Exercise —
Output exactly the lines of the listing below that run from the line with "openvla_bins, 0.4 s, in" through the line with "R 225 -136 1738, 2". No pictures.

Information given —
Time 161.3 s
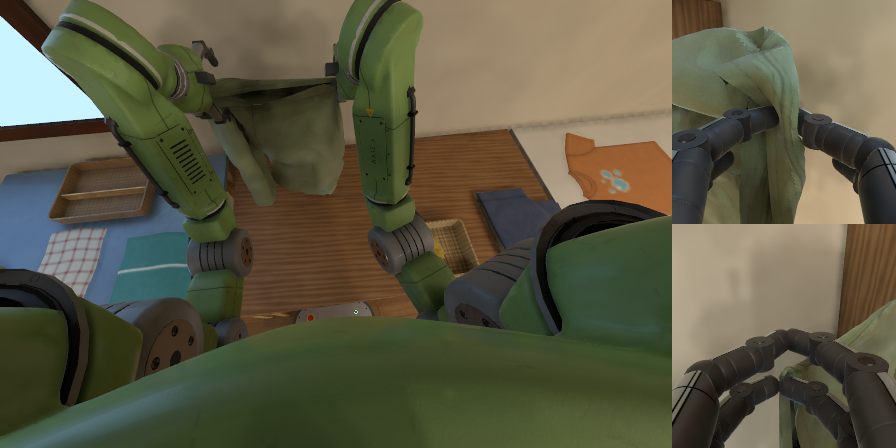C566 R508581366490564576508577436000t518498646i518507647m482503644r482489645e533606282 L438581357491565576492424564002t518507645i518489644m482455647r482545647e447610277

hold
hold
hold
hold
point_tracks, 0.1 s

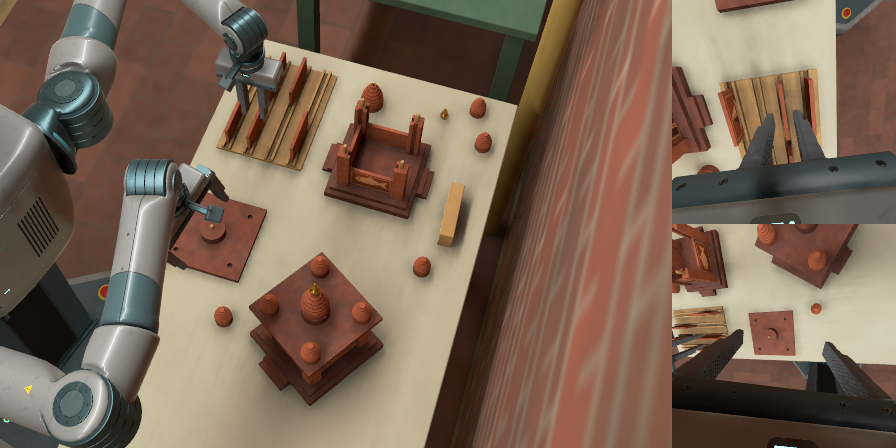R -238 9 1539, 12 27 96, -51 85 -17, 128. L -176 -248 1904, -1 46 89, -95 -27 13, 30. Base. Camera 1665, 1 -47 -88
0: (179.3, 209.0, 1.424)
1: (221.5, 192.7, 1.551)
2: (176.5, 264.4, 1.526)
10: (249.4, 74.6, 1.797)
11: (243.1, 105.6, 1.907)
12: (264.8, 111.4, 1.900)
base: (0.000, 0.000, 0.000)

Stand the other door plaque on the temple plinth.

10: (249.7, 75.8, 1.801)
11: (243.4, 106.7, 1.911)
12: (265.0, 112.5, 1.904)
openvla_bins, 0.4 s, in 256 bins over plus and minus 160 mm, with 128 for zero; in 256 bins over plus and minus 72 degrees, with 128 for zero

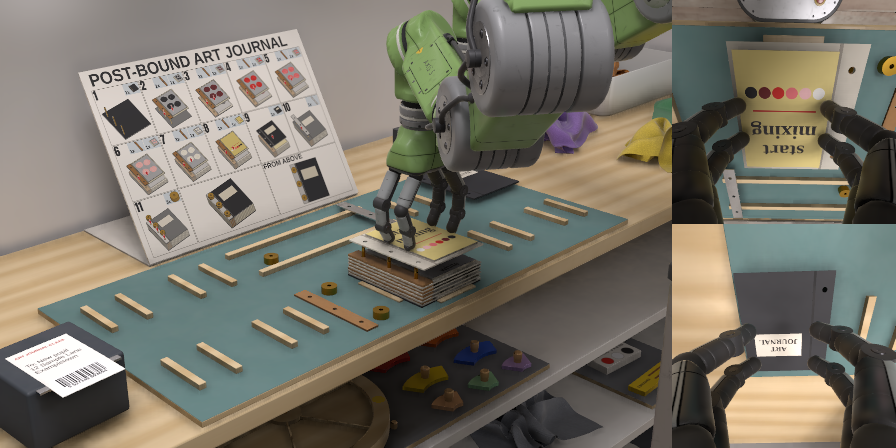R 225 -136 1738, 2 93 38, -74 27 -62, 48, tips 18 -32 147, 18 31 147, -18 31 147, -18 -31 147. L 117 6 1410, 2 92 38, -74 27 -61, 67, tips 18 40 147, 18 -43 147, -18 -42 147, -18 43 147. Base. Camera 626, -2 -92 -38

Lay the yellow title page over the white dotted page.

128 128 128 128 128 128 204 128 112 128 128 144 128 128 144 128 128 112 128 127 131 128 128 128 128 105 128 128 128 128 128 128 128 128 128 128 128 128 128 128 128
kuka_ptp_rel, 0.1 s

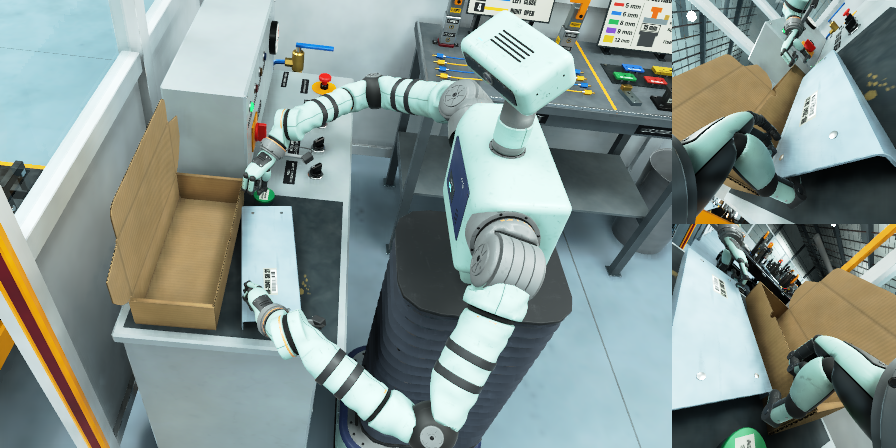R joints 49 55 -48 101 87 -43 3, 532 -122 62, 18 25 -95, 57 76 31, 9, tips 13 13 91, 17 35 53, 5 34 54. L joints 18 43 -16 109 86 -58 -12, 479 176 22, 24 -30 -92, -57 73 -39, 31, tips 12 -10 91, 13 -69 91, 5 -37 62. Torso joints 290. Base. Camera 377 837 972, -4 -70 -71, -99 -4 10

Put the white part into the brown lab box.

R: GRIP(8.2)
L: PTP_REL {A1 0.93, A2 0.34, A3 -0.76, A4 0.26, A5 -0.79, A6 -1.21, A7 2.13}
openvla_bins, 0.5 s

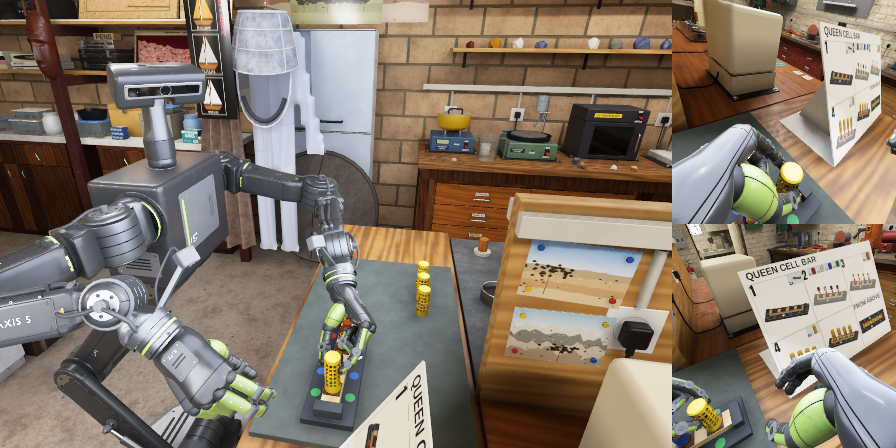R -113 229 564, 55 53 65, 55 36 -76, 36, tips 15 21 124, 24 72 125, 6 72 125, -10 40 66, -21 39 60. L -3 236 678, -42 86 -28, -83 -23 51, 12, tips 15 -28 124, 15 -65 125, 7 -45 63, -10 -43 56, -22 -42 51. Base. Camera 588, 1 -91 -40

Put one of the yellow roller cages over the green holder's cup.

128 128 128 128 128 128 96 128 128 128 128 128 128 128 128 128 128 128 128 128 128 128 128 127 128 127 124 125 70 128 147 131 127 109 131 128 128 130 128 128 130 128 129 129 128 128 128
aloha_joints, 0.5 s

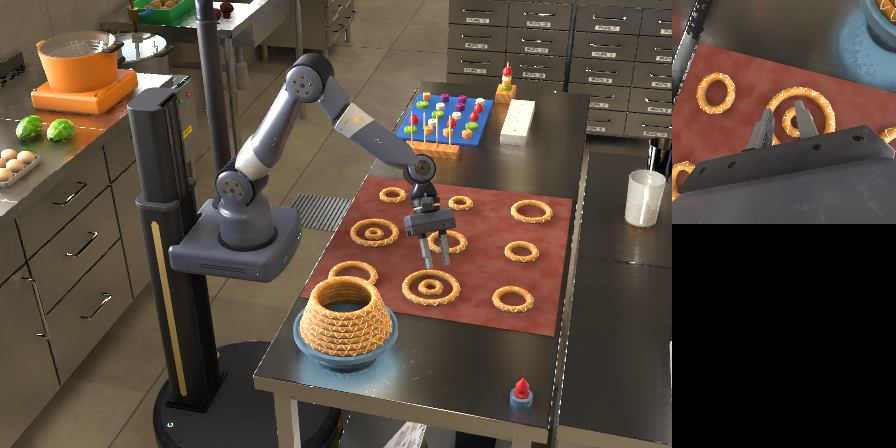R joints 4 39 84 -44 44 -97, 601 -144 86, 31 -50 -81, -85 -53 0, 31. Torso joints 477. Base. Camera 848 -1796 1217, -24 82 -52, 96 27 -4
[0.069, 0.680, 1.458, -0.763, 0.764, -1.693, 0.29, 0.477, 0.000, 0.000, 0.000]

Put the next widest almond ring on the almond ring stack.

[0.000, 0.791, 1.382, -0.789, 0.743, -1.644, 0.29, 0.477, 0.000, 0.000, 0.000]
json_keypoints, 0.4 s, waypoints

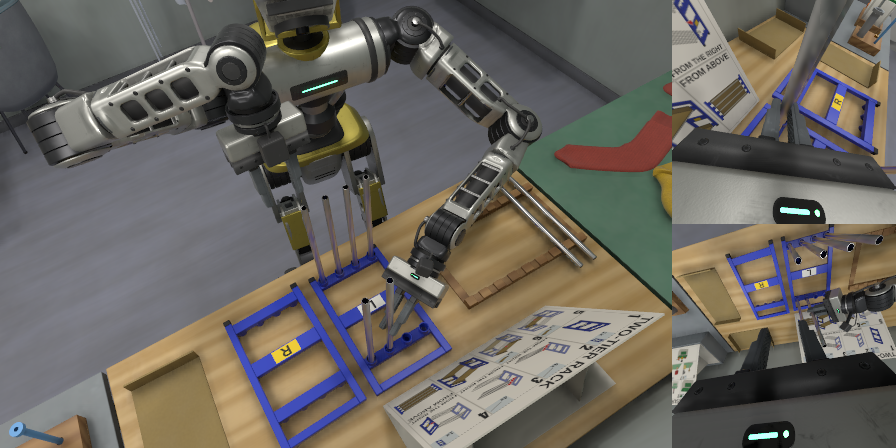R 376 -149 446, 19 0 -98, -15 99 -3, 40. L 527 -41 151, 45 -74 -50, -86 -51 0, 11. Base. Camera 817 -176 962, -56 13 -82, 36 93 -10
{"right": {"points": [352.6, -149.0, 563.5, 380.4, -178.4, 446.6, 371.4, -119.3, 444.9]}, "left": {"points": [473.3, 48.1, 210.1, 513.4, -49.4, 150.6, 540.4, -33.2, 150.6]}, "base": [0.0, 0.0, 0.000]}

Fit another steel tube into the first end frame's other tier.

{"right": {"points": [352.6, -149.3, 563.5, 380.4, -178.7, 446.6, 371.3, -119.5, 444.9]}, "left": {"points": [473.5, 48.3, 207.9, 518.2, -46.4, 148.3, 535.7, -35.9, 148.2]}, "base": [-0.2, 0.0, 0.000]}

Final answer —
openvla_bins, 0.4 s, in 256 bins over plus and minus 160 mm, with 128 for zero; in 256 bins over plus and minus 72 degrees, with 128 for zero

R 225 -136 1738, 2 93 38, -74 27 -62, 48, tips 18 -32 147, 18 31 147, -18 31 147, -18 -31 147. L 117 6 1410, 2 92 38, -74 27 -61, 67, tips 18 40 147, 18 -43 147, -18 -42 147, -18 43 147. Base. Camera 626, -2 -92 -38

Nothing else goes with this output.